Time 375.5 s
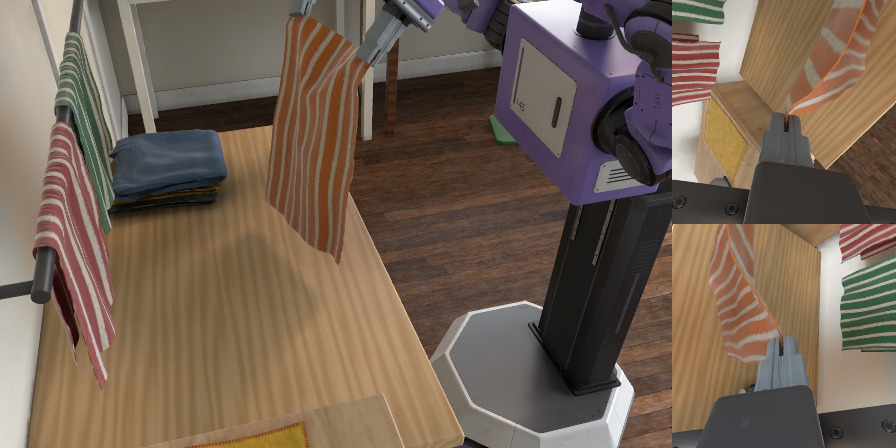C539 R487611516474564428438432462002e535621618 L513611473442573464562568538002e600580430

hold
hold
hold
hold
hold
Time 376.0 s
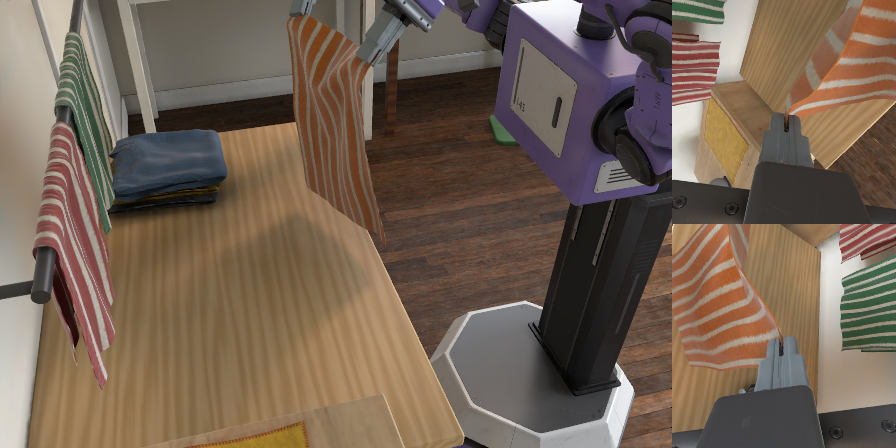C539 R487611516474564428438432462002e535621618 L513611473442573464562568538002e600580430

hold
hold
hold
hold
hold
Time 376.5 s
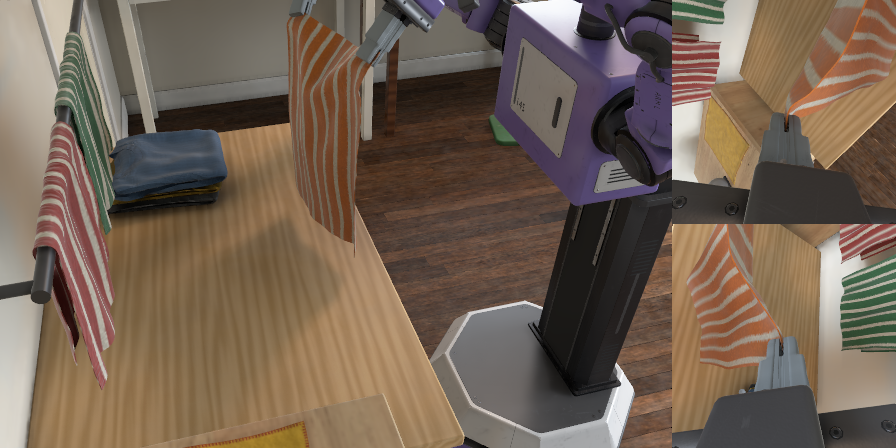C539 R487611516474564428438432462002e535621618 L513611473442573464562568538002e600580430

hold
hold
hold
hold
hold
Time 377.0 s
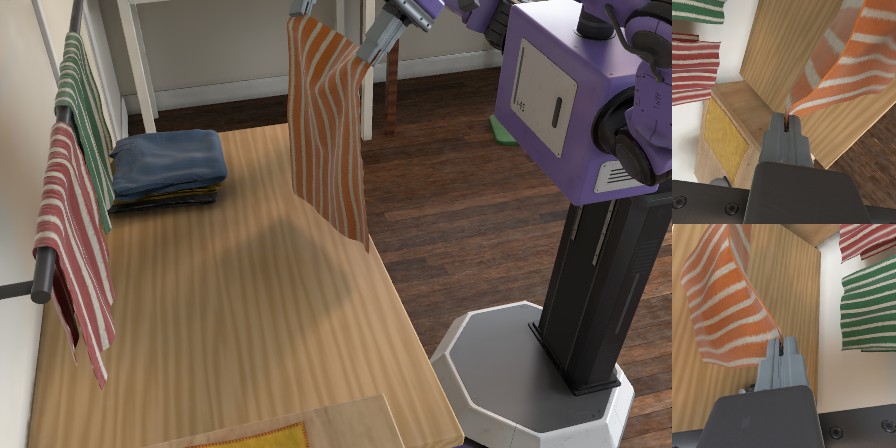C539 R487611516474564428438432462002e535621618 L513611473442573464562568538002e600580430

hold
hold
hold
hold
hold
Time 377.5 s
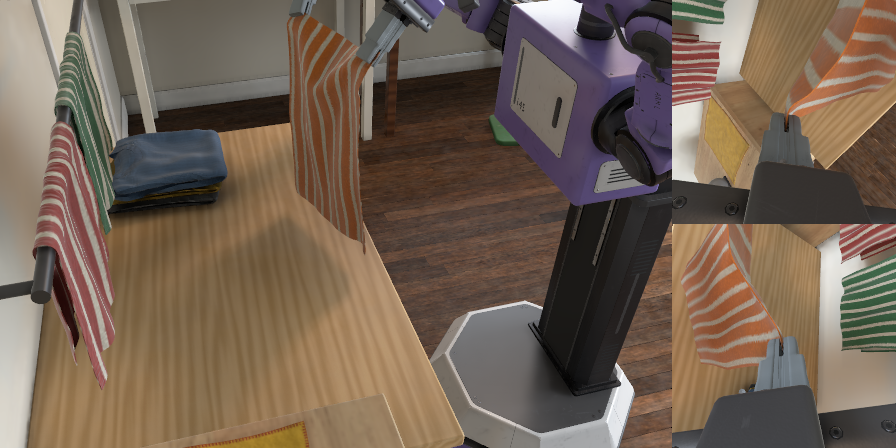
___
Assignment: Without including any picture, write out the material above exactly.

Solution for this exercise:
Time 375.5 s
C539 R487611516474564428438432462002e535621618 L513611473442573464562568538002e600580430

hold
hold
hold
hold
hold
Time 376.0 s
C539 R487611516474564428438432462002e535621618 L513611473442573464562568538002e600580430

hold
hold
hold
hold
hold
Time 376.5 s
C539 R487611516474564428438432462002e535621618 L513611473442573464562568538002e600580430

hold
hold
hold
hold
hold
Time 377.0 s
C539 R487611516474564428438432462002e535621618 L513611473442573464562568538002e600580430

hold
hold
hold
hold
hold
Time 377.5 s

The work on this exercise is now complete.